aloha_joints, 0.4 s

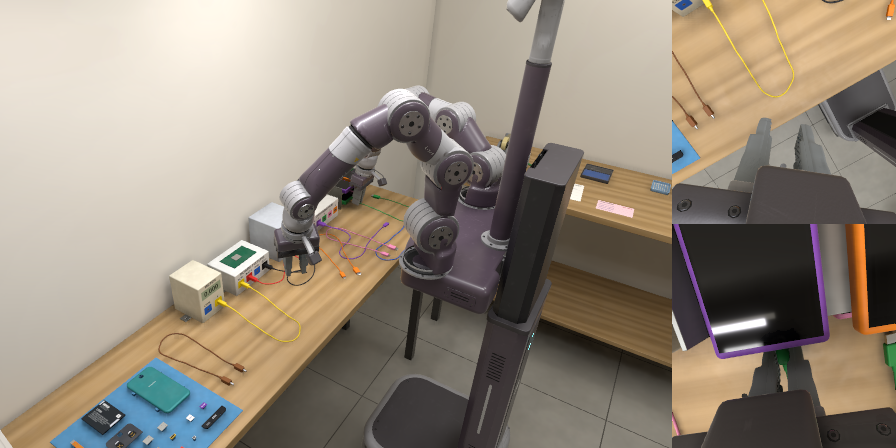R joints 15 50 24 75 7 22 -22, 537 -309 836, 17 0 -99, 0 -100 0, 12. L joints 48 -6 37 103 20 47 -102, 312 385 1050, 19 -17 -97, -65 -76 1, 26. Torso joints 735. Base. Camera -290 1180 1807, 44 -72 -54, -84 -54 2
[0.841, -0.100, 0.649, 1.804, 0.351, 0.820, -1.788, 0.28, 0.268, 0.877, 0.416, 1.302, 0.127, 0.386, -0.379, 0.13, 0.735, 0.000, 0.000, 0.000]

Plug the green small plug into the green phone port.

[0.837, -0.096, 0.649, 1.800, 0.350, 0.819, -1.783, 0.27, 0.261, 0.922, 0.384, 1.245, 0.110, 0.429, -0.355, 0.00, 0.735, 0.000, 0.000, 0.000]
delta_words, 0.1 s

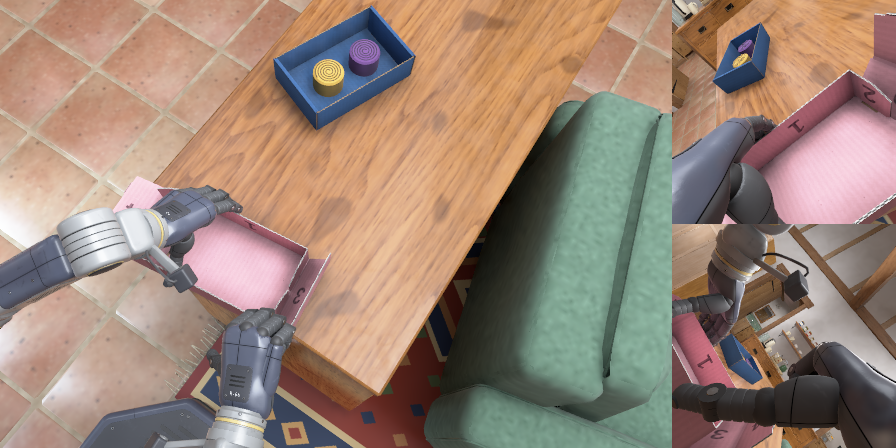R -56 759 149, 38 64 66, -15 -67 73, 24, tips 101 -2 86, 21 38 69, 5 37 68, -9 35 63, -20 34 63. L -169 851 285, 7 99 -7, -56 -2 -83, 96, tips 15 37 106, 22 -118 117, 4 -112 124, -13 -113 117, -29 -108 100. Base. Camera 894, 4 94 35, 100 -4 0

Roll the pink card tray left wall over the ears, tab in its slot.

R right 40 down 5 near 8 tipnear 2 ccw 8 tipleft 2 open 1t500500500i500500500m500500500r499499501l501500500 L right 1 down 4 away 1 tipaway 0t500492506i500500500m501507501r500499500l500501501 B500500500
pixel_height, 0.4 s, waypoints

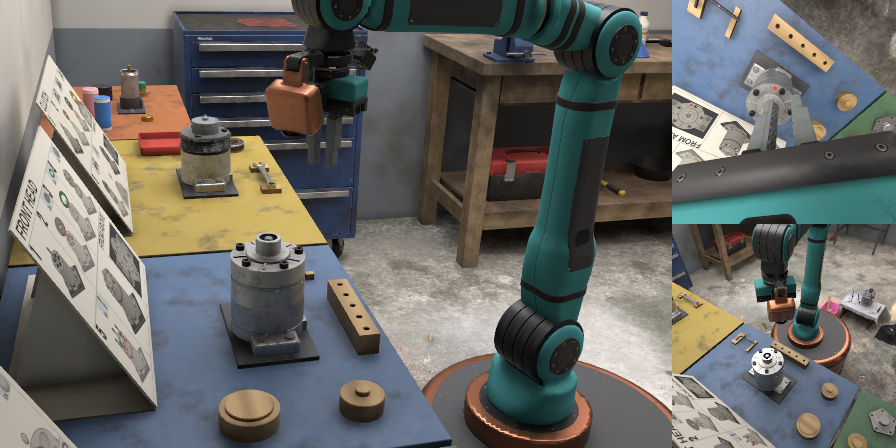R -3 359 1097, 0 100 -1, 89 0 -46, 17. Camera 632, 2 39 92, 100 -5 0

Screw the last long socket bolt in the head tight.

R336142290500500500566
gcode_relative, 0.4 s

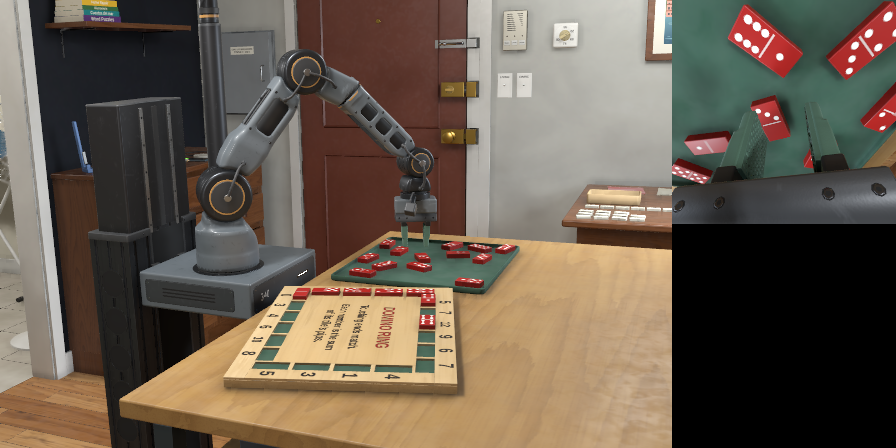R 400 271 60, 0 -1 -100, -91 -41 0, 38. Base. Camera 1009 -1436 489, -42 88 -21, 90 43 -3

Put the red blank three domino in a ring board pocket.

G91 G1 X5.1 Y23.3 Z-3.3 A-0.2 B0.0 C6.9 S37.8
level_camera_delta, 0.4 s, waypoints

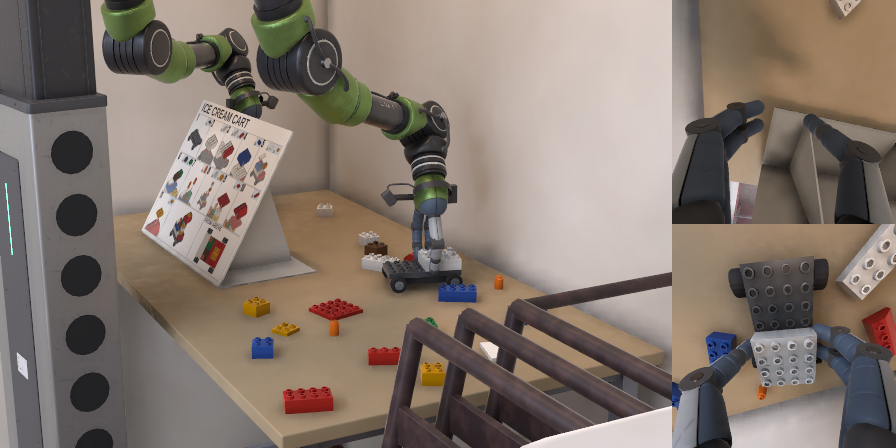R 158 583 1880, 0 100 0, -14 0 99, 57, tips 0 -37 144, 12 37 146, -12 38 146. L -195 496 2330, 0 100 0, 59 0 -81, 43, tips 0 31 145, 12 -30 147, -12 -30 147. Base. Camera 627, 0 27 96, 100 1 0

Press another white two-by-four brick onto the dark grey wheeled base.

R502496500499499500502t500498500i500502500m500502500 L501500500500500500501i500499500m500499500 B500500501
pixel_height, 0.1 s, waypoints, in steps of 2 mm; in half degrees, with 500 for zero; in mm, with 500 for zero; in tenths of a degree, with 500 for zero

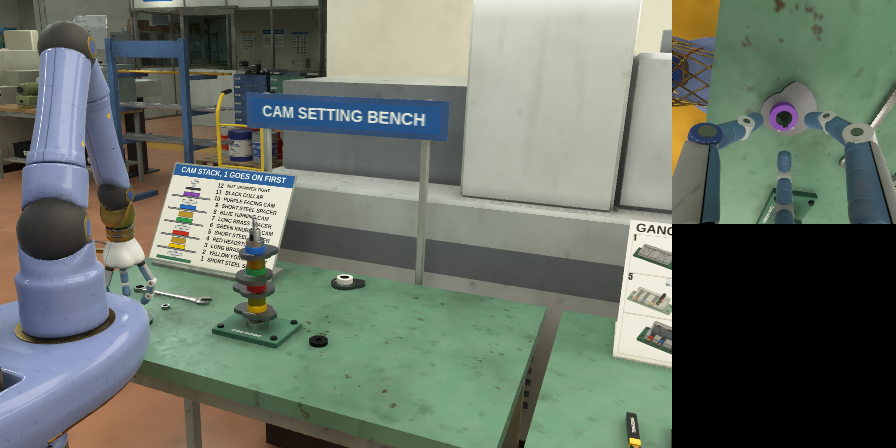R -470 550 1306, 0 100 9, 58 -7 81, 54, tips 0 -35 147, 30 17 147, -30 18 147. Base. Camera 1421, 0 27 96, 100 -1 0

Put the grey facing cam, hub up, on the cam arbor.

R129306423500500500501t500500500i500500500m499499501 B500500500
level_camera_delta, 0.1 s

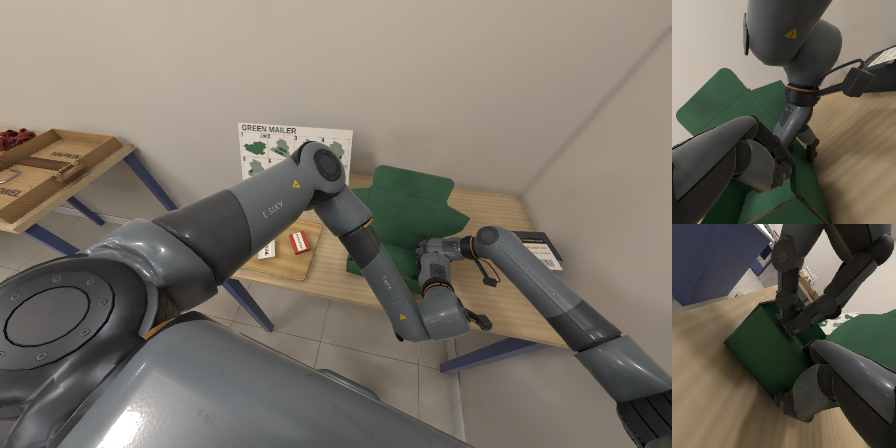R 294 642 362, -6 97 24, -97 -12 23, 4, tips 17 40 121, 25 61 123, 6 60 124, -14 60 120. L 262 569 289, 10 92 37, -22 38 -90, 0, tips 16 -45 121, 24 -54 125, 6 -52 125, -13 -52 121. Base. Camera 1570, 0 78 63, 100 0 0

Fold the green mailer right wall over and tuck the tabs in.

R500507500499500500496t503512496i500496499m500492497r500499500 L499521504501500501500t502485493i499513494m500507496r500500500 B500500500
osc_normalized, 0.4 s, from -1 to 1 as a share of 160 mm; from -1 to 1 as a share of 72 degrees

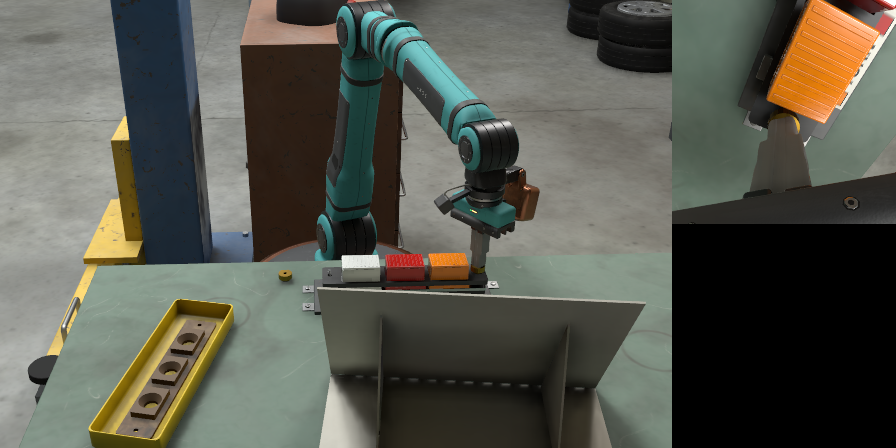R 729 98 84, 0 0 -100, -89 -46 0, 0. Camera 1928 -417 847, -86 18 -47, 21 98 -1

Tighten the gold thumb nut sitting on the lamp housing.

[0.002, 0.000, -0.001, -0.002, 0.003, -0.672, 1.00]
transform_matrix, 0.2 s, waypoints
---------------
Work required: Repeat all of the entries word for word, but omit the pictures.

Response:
aloha_joints, 0.4 s

R joints 15 50 24 75 7 22 -22, 537 -309 836, 17 0 -99, 0 -100 0, 12. L joints 48 -6 37 103 20 47 -102, 312 385 1050, 19 -17 -97, -65 -76 1, 26. Torso joints 735. Base. Camera -290 1180 1807, 44 -72 -54, -84 -54 2
[0.841, -0.100, 0.649, 1.804, 0.351, 0.820, -1.788, 0.28, 0.268, 0.877, 0.416, 1.302, 0.127, 0.386, -0.379, 0.13, 0.735, 0.000, 0.000, 0.000]

Plug the green small plug into the green phone port.

[0.837, -0.096, 0.649, 1.800, 0.350, 0.819, -1.783, 0.27, 0.261, 0.922, 0.384, 1.245, 0.110, 0.429, -0.355, 0.00, 0.735, 0.000, 0.000, 0.000]
delta_words, 0.1 s

R -56 759 149, 38 64 66, -15 -67 73, 24, tips 101 -2 86, 21 38 69, 5 37 68, -9 35 63, -20 34 63. L -169 851 285, 7 99 -7, -56 -2 -83, 96, tips 15 37 106, 22 -118 117, 4 -112 124, -13 -113 117, -29 -108 100. Base. Camera 894, 4 94 35, 100 -4 0

Roll the pink card tray left wall over the ears, tab in its slot.

R right 40 down 5 near 8 tipnear 2 ccw 8 tipleft 2 open 1t500500500i500500500m500500500r499499501l501500500 L right 1 down 4 away 1 tipaway 0t500492506i500500500m501507501r500499500l500501501 B500500500
pixel_height, 0.4 s, waypoints

R -3 359 1097, 0 100 -1, 89 0 -46, 17. Camera 632, 2 39 92, 100 -5 0

Screw the last long socket bolt in the head tight.

R336142290500500500566
gcode_relative, 0.4 s

R 400 271 60, 0 -1 -100, -91 -41 0, 38. Base. Camera 1009 -1436 489, -42 88 -21, 90 43 -3

Put the red blank three domino in a ring board pocket.

G91 G1 X5.1 Y23.3 Z-3.3 A-0.2 B0.0 C6.9 S37.8
level_camera_delta, 0.4 s, waypoints

R 158 583 1880, 0 100 0, -14 0 99, 57, tips 0 -37 144, 12 37 146, -12 38 146. L -195 496 2330, 0 100 0, 59 0 -81, 43, tips 0 31 145, 12 -30 147, -12 -30 147. Base. Camera 627, 0 27 96, 100 1 0

Press another white two-by-four brick onto the dark grey wheeled base.

R502496500499499500502t500498500i500502500m500502500 L501500500500500500501i500499500m500499500 B500500501
pixel_height, 0.1 s, waypoints, in steps of 2 mm; in half degrees, with 500 for zero; in mm, with 500 for zero; in tenths of a degree, with 500 for zero

R -470 550 1306, 0 100 9, 58 -7 81, 54, tips 0 -35 147, 30 17 147, -30 18 147. Base. Camera 1421, 0 27 96, 100 -1 0

Put the grey facing cam, hub up, on the cam arbor.

R129306423500500500501t500500500i500500500m499499501 B500500500
level_camera_delta, 0.1 s

R 294 642 362, -6 97 24, -97 -12 23, 4, tips 17 40 121, 25 61 123, 6 60 124, -14 60 120. L 262 569 289, 10 92 37, -22 38 -90, 0, tips 16 -45 121, 24 -54 125, 6 -52 125, -13 -52 121. Base. Camera 1570, 0 78 63, 100 0 0

Fold the green mailer right wall over and tuck the tabs in.

R500507500499500500496t503512496i500496499m500492497r500499500 L499521504501500501500t502485493i499513494m500507496r500500500 B500500500
osc_normalized, 0.4 s, from -1 to 1 as a share of 160 mm; from -1 to 1 as a share of 72 degrees

R 729 98 84, 0 0 -100, -89 -46 0, 0. Camera 1928 -417 847, -86 18 -47, 21 98 -1

Tighten the gold thumb nut sitting on the lamp housing.

[0.002, 0.000, -0.001, -0.002, 0.003, -0.672, 1.00]
transform_matrix, 0.2 s, waypoints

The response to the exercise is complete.